Jolicloud is Linux designed for Socal interaction on the Cloud. It has taken the interface in a new direction and customized it specifically for the Netbook. This is the main screen at login. This screen is highly customizable and what you see are some of my choices for the main window.
Imagine an operating system centered around interacting with your friends. Imagine never having to worry about updates and software installs. Imagine that all your machines are automatically synchronized with one another. Imagine having your Internet ecosystem natively integrated to your machine, with all the coolest apps at your fingertips.
This is one of the subwindows where you can see that the OS has correctly identified what computer it is running on. You will also notice the folder, Local Apps. This is a folder of the typical linux applications and menus.

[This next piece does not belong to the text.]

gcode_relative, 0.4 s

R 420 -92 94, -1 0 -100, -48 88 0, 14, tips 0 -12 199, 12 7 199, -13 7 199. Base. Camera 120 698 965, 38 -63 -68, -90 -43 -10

Notice the Add button in the upper left corner. That is how you add icons to the screen you are looking at.
JoliCloud Software Updates
This is a view of the update manager for jolicloud. The update selector is more graphic and easier for users. This will also give you an idea of the vast number of applications available for this distribution.

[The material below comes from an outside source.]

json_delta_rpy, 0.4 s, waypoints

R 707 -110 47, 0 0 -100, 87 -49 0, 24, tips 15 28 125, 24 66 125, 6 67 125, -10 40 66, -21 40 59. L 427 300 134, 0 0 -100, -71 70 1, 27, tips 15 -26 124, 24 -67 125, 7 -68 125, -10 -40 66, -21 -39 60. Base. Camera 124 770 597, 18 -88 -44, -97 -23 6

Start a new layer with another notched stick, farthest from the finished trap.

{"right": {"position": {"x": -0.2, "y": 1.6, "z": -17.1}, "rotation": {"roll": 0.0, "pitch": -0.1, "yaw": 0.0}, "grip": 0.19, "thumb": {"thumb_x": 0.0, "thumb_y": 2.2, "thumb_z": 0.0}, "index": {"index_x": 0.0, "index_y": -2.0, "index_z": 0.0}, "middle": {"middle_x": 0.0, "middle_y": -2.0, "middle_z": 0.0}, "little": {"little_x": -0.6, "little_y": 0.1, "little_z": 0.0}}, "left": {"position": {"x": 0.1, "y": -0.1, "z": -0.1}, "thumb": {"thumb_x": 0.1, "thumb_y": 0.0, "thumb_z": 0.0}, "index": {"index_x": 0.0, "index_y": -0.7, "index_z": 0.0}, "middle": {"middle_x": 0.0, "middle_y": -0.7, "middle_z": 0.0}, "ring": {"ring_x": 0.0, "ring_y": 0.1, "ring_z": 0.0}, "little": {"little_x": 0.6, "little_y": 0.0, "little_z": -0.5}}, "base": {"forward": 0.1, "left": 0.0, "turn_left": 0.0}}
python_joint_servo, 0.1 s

The MeeGo project is an interesting cross platform development project. The goal is to create an OS that can run on Netbooks, Handsets, In-Vehical, Connected TV and Media Phones. It was developed by Intel and Nokia and supported by the Linux Foundation.

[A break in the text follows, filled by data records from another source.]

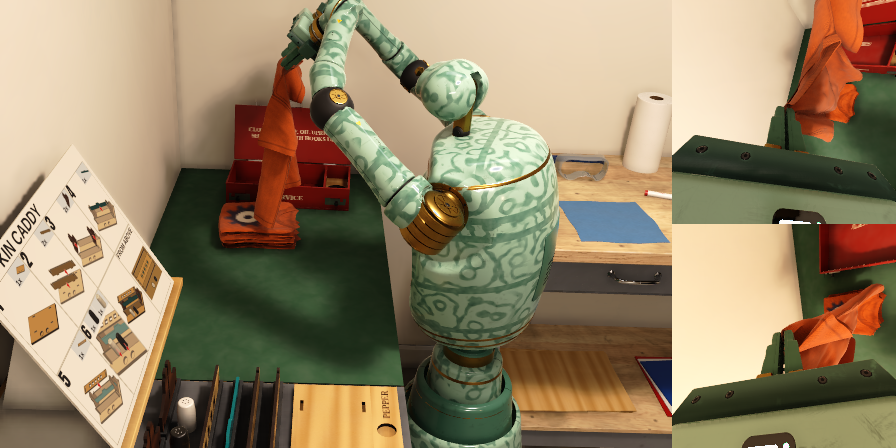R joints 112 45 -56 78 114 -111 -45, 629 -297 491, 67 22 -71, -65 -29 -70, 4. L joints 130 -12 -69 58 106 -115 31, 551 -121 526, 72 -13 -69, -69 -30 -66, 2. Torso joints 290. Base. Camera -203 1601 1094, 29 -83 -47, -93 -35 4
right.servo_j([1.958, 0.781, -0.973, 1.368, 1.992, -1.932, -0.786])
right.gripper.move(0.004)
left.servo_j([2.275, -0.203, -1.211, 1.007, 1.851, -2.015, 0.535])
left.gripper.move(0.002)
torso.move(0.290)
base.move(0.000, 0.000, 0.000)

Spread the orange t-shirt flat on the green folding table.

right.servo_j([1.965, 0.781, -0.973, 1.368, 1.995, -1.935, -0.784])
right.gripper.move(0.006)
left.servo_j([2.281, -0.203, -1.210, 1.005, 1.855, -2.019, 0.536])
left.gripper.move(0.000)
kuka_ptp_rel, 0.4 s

MeeGo is fully open software operating system for the next generation of computing devices. Formed by Intel and Nokia and hosted at The Linux Foundation, the MeeGo platform is set to revolutionize computing and be adopted widely by device manufacturers, network operators, software vendors and developers across multiple device types. We welcome participation in the workgroup, and encourage all ecosystem participants to join the Linux Foundation and participate more closely with the MeeGo project.
Through membership in the Linux Foundation, you will support the development and protection of Linux but also gain an advantage for your company through collaboration, education and networking opportunities. Members have access to member-only benefits such as attending the Collaboration Summit (and MeeGo tracks), access to the Linux Foundation media network, including Linux.com and the ability to run for and vote for Linux Foundation board seats.
The version you are seeing here is for Netbooks and uses the Google Chrome browser. There is a developer release of this OS which will work on smart phones. The only problem is that the first phones to support it are not due until 2011.
Visually rich Netbook user experience, building on the latest open source technologies.
Instant access to your synchronized calendar, tasks, appointments, recently used files and real-time social networking updates through the home screen.
Aggregation of your social networking content. This allows you to see your social networking activities on one screen, easily interact with your friends, and update your status and site information.
For a fast and rich Internet experience the MeeGo Netbook user experience integrates Google Chrome or, if you prefer a fully open source browser solution, Google Chromium is also provided. Soon we will be releasing the MeeGo Handset user experience which will use the Fennec Mozilla Browser.
Easy to use applications for email, calendar and media player.
Highly optimized for power and performance.